I’m utterly stupefied when Olivia stands up.
15
OLIVIA
It’s almost comical the way everyone’s eyes go wide when I stand, but for some reason, I’m compelled to say something.
“You all know my history with Matt, so we don’t need to address that. One of the reasons writing his eulogy was so hard was because there were just so many conflicting emotions there. You may not believe it, but…I do remember all the fun we had before…before,” I say quietly. “I wrote a brutally honest eulogy almost immediately after I spoke to Mrs. Serrano. It was important to get it all out of my system.”
“Do you still have a copy of it saved?” Zayne asks with a grin, and I know he’s just trying to lighten the mood a bit.
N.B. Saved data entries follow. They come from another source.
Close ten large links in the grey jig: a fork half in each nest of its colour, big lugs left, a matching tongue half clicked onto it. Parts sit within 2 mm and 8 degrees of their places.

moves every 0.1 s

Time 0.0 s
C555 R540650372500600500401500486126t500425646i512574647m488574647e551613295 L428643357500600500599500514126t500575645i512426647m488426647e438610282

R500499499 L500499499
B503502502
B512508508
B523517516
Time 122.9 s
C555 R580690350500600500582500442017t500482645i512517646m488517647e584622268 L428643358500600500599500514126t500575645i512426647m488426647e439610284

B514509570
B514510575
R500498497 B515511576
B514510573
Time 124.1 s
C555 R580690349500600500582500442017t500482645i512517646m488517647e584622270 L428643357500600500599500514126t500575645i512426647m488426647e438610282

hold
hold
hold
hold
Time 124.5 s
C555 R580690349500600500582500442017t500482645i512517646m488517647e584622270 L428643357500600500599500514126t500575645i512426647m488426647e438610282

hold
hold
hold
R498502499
“Sadly, no,” I tell him. “After I read it, it made me feel awful. Like…there was a lot of hate there and I think it said more about me than him. But it also left me struggling to find something good to say.”
I look down at Ash and smile.
“Luckily, I met someone who helped me piece it all together and nudge me in the right direction.” I let out a long breath. “I stayed away for a long time because…Matt was a reminder of a time I wanted to forget. We were civil, but I wouldn’t say that he was my friend. But Matt being Matt, he didn’t see it that way. I’m not sure if he ever told anyone, but…he was determined to find the right guy for me. He said it was his mission to do it since he had so clearly been the wrong guy who did a lot of damage.” The snort is out before I can stop it. “Maybe that’s another reason I stayed away. I didn’t want to be on the receiving end of him pawning all kinds of random guys on me.”
Everyone nods and there are a few soft laughs because they all clearly get what I’m saying.
“Anyway, I appreciate you saying what you did, Mike. That means a lot to me. I get that we were young and there are a lot of people who say I should just get over it, but…it obviously left some scars. But that’s just because…there was a lot of love there.” I pause. “Well, maybe not love, but at the time, that’s what it felt like to me.”
Dammit. There are tears streaming down my face and I hate that I couldn’t get through a simple speech without crying.
I take a moment before raising my glass. “There’s a quote: ‘Scars are proof that we lived,’” I say. “So I guess I should say thank you to Matteo Serrano for helping me see that I indeed lived, loved, and overcame. In all of my feelings, I never wished this on you. But I am glad that we never had to do the whole awkward setting me up on a blind date thing, so…”
With that, I take a sip of my wine as everyone chuckles, and then sit down. Sebastian reaches over and gently grasps my hand before kissing it. I’m afraid to look at him because I’m feeling so vulnerable, and maybe a little weird about talking so freely about my ex now that he and I are involved.
Then I realize how stupid it is to feel that way, since that’s essentially how the two of us initially got acquainted.